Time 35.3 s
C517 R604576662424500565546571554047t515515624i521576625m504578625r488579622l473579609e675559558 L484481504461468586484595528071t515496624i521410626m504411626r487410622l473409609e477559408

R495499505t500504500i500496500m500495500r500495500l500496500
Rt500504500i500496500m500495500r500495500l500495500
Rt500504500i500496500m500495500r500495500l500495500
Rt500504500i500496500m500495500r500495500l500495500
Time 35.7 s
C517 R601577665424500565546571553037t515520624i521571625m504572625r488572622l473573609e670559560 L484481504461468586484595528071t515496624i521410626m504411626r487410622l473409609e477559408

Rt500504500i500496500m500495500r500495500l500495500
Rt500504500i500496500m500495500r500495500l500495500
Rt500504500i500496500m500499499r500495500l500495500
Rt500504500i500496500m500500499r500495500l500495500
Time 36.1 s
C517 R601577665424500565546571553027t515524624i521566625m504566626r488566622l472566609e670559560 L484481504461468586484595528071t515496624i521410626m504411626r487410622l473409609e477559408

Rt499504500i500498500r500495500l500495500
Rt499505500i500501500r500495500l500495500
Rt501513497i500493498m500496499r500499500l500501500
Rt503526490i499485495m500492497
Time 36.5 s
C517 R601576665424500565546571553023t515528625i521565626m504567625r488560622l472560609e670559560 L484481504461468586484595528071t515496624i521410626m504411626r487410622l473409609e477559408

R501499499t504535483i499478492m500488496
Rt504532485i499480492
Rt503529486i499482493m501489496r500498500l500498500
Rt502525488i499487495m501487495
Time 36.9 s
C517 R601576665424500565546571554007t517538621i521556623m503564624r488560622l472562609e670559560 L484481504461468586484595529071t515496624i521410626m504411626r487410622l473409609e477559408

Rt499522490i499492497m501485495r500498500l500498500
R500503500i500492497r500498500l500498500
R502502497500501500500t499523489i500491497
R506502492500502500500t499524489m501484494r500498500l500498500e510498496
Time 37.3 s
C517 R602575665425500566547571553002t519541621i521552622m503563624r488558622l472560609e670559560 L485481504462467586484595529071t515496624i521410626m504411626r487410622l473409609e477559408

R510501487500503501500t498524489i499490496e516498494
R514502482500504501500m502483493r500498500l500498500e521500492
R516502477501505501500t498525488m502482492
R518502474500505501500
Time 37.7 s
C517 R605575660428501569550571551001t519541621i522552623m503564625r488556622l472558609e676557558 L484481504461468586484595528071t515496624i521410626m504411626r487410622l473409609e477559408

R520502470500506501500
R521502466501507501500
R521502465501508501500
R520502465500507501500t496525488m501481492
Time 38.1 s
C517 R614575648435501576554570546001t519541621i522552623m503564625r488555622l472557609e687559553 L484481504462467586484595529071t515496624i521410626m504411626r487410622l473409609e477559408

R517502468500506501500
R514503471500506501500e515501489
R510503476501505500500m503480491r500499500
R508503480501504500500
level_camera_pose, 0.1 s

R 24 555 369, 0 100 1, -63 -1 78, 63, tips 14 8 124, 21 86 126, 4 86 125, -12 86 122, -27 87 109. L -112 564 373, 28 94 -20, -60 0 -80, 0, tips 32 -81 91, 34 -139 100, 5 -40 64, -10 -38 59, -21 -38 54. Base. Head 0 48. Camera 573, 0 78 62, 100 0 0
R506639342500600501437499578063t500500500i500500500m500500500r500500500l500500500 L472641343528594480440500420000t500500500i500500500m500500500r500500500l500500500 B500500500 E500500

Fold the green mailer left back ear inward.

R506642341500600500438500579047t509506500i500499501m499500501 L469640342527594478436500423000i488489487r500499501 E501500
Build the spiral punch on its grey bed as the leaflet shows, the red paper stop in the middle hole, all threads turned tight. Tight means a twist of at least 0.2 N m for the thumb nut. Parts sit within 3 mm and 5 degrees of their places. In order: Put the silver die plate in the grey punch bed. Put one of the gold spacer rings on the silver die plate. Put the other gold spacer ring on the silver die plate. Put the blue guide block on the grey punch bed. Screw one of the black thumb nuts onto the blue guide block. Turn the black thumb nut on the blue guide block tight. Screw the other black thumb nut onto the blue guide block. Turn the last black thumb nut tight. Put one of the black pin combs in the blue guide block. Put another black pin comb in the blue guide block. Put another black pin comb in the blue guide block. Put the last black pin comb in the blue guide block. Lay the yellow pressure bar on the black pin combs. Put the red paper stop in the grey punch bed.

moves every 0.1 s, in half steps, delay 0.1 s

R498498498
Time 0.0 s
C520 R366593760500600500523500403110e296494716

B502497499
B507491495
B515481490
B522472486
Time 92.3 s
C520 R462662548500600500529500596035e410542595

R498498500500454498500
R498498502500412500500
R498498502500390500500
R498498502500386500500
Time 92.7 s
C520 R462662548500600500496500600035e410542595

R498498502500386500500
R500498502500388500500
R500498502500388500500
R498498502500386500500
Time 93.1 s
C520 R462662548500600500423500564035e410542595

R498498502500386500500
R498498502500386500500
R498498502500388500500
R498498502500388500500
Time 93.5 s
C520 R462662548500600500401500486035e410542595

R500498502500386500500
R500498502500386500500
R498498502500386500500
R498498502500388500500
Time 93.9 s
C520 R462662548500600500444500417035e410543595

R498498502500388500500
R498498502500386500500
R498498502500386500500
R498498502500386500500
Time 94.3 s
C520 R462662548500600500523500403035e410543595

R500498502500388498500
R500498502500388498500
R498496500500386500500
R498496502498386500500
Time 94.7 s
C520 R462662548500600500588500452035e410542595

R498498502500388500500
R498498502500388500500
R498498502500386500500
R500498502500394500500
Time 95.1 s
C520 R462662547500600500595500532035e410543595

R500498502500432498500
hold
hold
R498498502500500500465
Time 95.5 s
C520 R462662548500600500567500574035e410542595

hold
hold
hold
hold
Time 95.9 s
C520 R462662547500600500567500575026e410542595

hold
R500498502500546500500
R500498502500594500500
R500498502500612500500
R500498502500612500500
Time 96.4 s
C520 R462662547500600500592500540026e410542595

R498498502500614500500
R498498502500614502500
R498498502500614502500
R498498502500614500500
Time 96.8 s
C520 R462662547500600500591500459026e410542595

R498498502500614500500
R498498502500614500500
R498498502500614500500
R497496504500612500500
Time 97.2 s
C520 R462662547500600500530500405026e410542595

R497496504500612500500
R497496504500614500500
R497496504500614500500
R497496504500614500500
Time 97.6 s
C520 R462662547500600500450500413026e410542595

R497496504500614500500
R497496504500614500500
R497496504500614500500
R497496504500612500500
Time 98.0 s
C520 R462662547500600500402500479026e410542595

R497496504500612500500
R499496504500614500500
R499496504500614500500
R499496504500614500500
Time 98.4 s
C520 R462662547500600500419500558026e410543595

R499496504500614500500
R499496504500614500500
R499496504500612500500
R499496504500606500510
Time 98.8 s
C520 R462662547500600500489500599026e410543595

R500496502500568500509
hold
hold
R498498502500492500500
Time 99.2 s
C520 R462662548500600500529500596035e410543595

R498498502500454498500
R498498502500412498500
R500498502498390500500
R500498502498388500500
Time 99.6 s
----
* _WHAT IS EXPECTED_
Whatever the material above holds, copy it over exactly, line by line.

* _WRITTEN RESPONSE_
Time 35.3 s
C517 R604576662424500565546571554047t515515624i521576625m504578625r488579622l473579609e675559558 L484481504461468586484595528071t515496624i521410626m504411626r487410622l473409609e477559408

R495499505t500504500i500496500m500495500r500495500l500496500
Rt500504500i500496500m500495500r500495500l500495500
Rt500504500i500496500m500495500r500495500l500495500
Rt500504500i500496500m500495500r500495500l500495500
Time 35.7 s
C517 R601577665424500565546571553037t515520624i521571625m504572625r488572622l473573609e670559560 L484481504461468586484595528071t515496624i521410626m504411626r487410622l473409609e477559408

Rt500504500i500496500m500495500r500495500l500495500
Rt500504500i500496500m500495500r500495500l500495500
Rt500504500i500496500m500499499r500495500l500495500
Rt500504500i500496500m500500499r500495500l500495500
Time 36.1 s
C517 R601577665424500565546571553027t515524624i521566625m504566626r488566622l472566609e670559560 L484481504461468586484595528071t515496624i521410626m504411626r487410622l473409609e477559408

Rt499504500i500498500r500495500l500495500
Rt499505500i500501500r500495500l500495500
Rt501513497i500493498m500496499r500499500l500501500
Rt503526490i499485495m500492497
Time 36.5 s
C517 R601576665424500565546571553023t515528625i521565626m504567625r488560622l472560609e670559560 L484481504461468586484595528071t515496624i521410626m504411626r487410622l473409609e477559408

R501499499t504535483i499478492m500488496
Rt504532485i499480492
Rt503529486i499482493m501489496r500498500l500498500
Rt502525488i499487495m501487495
Time 36.9 s
C517 R601576665424500565546571554007t517538621i521556623m503564624r488560622l472562609e670559560 L484481504461468586484595529071t515496624i521410626m504411626r487410622l473409609e477559408

Rt499522490i499492497m501485495r500498500l500498500
R500503500i500492497r500498500l500498500
R502502497500501500500t499523489i500491497
R506502492500502500500t499524489m501484494r500498500l500498500e510498496
Time 37.3 s
C517 R602575665425500566547571553002t519541621i521552622m503563624r488558622l472560609e670559560 L485481504462467586484595529071t515496624i521410626m504411626r487410622l473409609e477559408

R510501487500503501500t498524489i499490496e516498494
R514502482500504501500m502483493r500498500l500498500e521500492
R516502477501505501500t498525488m502482492
R518502474500505501500
Time 37.7 s
C517 R605575660428501569550571551001t519541621i522552623m503564625r488556622l472558609e676557558 L484481504461468586484595528071t515496624i521410626m504411626r487410622l473409609e477559408

R520502470500506501500
R521502466501507501500
R521502465501508501500
R520502465500507501500t496525488m501481492
Time 38.1 s
C517 R614575648435501576554570546001t519541621i522552623m503564625r488555622l472557609e687559553 L484481504462467586484595529071t515496624i521410626m504411626r487410622l473409609e477559408

R517502468500506501500
R514503471500506501500e515501489
R510503476501505500500m503480491r500499500
R508503480501504500500
level_camera_pose, 0.1 s

R 24 555 369, 0 100 1, -63 -1 78, 63, tips 14 8 124, 21 86 126, 4 86 125, -12 86 122, -27 87 109. L -112 564 373, 28 94 -20, -60 0 -80, 0, tips 32 -81 91, 34 -139 100, 5 -40 64, -10 -38 59, -21 -38 54. Base. Head 0 48. Camera 573, 0 78 62, 100 0 0
R506639342500600501437499578063t500500500i500500500m500500500r500500500l500500500 L472641343528594480440500420000t500500500i500500500m500500500r500500500l500500500 B500500500 E500500

Fold the green mailer left back ear inward.

R506642341500600500438500579047t509506500i500499501m499500501 L469640342527594478436500423000i488489487r500499501 E501500
Build the spiral punch on its grey bed as the leaflet shows, the red paper stop in the middle hole, all threads turned tight. Tight means a twist of at least 0.2 N m for the thumb nut. Parts sit within 3 mm and 5 degrees of their places. In order: Put the silver die plate in the grey punch bed. Put one of the gold spacer rings on the silver die plate. Put the other gold spacer ring on the silver die plate. Put the blue guide block on the grey punch bed. Screw one of the black thumb nuts onto the blue guide block. Turn the black thumb nut on the blue guide block tight. Screw the other black thumb nut onto the blue guide block. Turn the last black thumb nut tight. Put one of the black pin combs in the blue guide block. Put another black pin comb in the blue guide block. Put another black pin comb in the blue guide block. Put the last black pin comb in the blue guide block. Lay the yellow pressure bar on the black pin combs. Put the red paper stop in the grey punch bed.

moves every 0.1 s, in half steps, delay 0.1 s

R498498498
Time 0.0 s
C520 R366593760500600500523500403110e296494716

B502497499
B507491495
B515481490
B522472486
Time 92.3 s
C520 R462662548500600500529500596035e410542595

R498498500500454498500
R498498502500412500500
R498498502500390500500
R498498502500386500500
Time 92.7 s
C520 R462662548500600500496500600035e410542595

R498498502500386500500
R500498502500388500500
R500498502500388500500
R498498502500386500500
Time 93.1 s
C520 R462662548500600500423500564035e410542595

R498498502500386500500
R498498502500386500500
R498498502500388500500
R498498502500388500500
Time 93.5 s
C520 R462662548500600500401500486035e410542595

R500498502500386500500
R500498502500386500500
R498498502500386500500
R498498502500388500500
Time 93.9 s
C520 R462662548500600500444500417035e410543595

R498498502500388500500
R498498502500386500500
R498498502500386500500
R498498502500386500500
Time 94.3 s
C520 R462662548500600500523500403035e410543595

R500498502500388498500
R500498502500388498500
R498496500500386500500
R498496502498386500500
Time 94.7 s
C520 R462662548500600500588500452035e410542595

R498498502500388500500
R498498502500388500500
R498498502500386500500
R500498502500394500500
Time 95.1 s
C520 R462662547500600500595500532035e410543595

R500498502500432498500
hold
hold
R498498502500500500465
Time 95.5 s
C520 R462662548500600500567500574035e410542595

hold
hold
hold
hold
Time 95.9 s
C520 R462662547500600500567500575026e410542595

hold
R500498502500546500500
R500498502500594500500
R500498502500612500500
R500498502500612500500
Time 96.4 s
C520 R462662547500600500592500540026e410542595

R498498502500614500500
R498498502500614502500
R498498502500614502500
R498498502500614500500
Time 96.8 s
C520 R462662547500600500591500459026e410542595

R498498502500614500500
R498498502500614500500
R498498502500614500500
R497496504500612500500
Time 97.2 s
C520 R462662547500600500530500405026e410542595

R497496504500612500500
R497496504500614500500
R497496504500614500500
R497496504500614500500
Time 97.6 s
C520 R462662547500600500450500413026e410542595

R497496504500614500500
R497496504500614500500
R497496504500614500500
R497496504500612500500
Time 98.0 s
C520 R462662547500600500402500479026e410542595

R497496504500612500500
R499496504500614500500
R499496504500614500500
R499496504500614500500
Time 98.4 s
C520 R462662547500600500419500558026e410543595

R499496504500614500500
R499496504500614500500
R499496504500612500500
R499496504500606500510
Time 98.8 s
C520 R462662547500600500489500599026e410543595

R500496502500568500509
hold
hold
R498498502500492500500
Time 99.2 s
C520 R462662548500600500529500596035e410543595

R498498502500454498500
R498498502500412498500
R500498502498390500500
R500498502498388500500
Time 99.6 s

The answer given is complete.